Between 1965 and the 1980s, for the first time, we saw major infusions of investor capital into all corners of our health care system, courtesy of shareholder-owned for-profit companies who often cut long-lasting ties with local communities. Many welcomed this trend as the “right” medicine for what was recognized as an ailing system. In 1984, health care futurist Jeff Goldsmith described the unfolding transition from government controls to deregulated competitive markets as “the death of a paradigm.” Private markets had evolved to a stage, he argued, where they could better control rising health care costs than could government bureaucrats.
In 1986, the Institute of Medicine released a 600-page report on “For Profit Enterprise in Health Care.” Though the Commission documented extraordinary growth in for-profit enterprise across the system in 1965-1985 (with wide sector variations), they found no evidence to convict for-profits of “killing” health care, instead identifying pluses and minuses that called for closer monitoring.
Today, residents of the United States experience higher spending with worse outcomes and the lowest rate of health insurance coverage among high-income nations, even with gains from the Affordable Care Act.
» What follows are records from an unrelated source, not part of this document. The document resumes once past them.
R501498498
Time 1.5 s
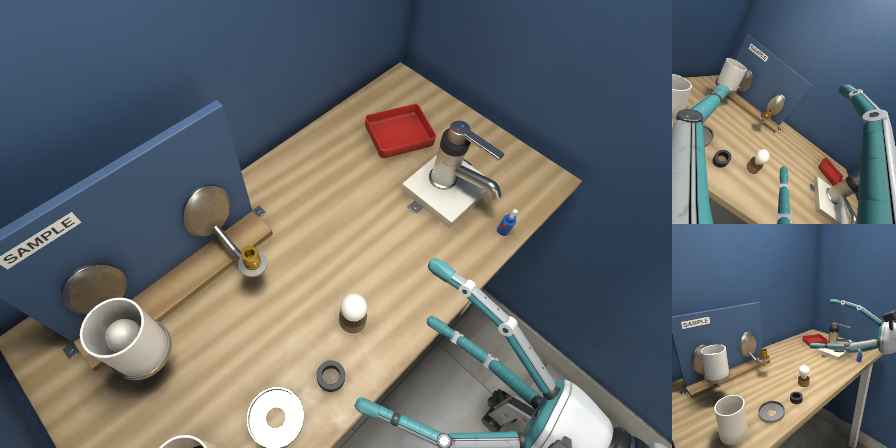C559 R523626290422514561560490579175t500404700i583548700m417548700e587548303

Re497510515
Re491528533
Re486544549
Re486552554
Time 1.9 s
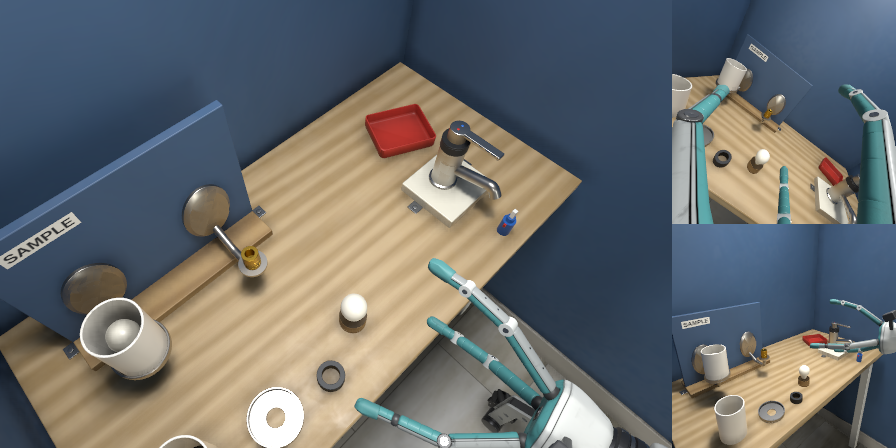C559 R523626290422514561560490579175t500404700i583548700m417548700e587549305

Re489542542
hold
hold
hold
And the for-profit acceleration is not slowing. In fact, one of the fastest growing elements in the for-profit space is private equity, often described as “capitalism on steroids.” Most Americans don’t know it, but private equity firms are principally responsible for today’s scandal of “surprise medical billing.”
US health care tends to look inwards to find solutions to big problems within its own tight borders. Yet, looking outside the health care neighborhood may provide compelling insights and important answers.
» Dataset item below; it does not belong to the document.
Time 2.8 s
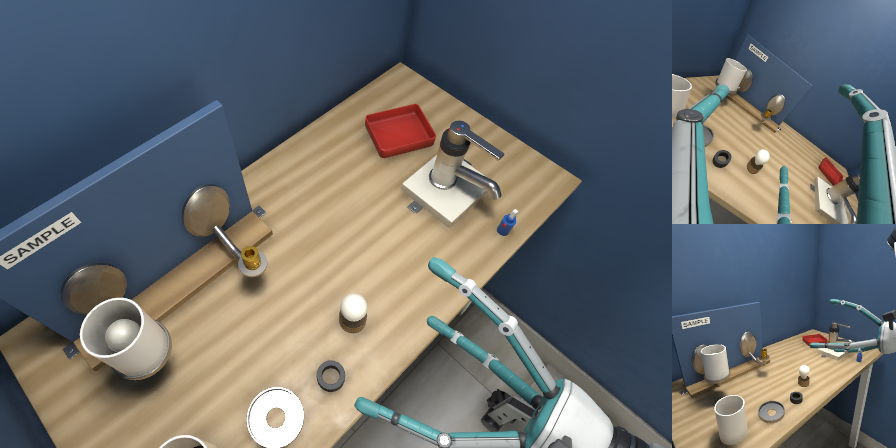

Outside the health care circle, large segments of the American public want meaningful systemic change. A 2018 document from the William and Flora Hewlett Foundation, Beyond Neoliberalism is a clarion call for a new policy sphere that is forming in think tanks, academia, advocacy and activist organizations, and the legal community, including surprising allies from Republican/conservative quarters, such as Senator Marco Rubio (R-FL), who now publicly rejects the notion of shareholder primacy. The search is on for a new paradigm for American society. Depending on the outcomes of the November 3rd federal elections, this movement may find itself on a fast track to influence or a slow boat to who-knows-where.
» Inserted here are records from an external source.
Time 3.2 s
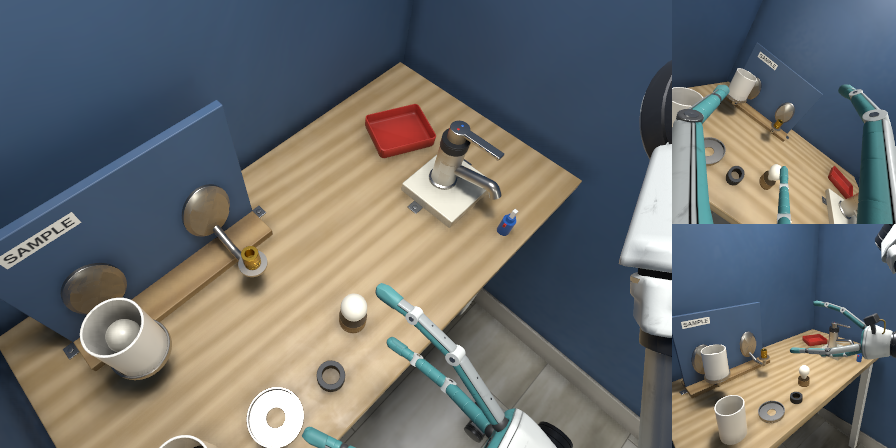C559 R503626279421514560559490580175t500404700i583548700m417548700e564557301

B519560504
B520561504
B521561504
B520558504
Sometimes we’re like fish in a water-filled tank. Noticing the water can be tough because it’s everywhere. While other societies around the globe have vigorous debate over neoliberal policies in their midst, Americans are mostly unaware. To many, the notion that we still live in the Ronald Reagan era seems bizarre. And yet, here we are. As Maya Angelou wrote: “If you don’t know where you’ve come from, you don’t know where you’re going.” Victor Fuchs put it this way in his 2002 book, Who Shall Live?: “If change is to be for the better, it should be based on an understanding of why things are the way they are.”
US health care faces many challenges within its own space. Some of the biggest challenges, though, connect health care to larger American societal concerns, such as inequality and climate change. We’re all in this mess together, and we need to think and act that way more.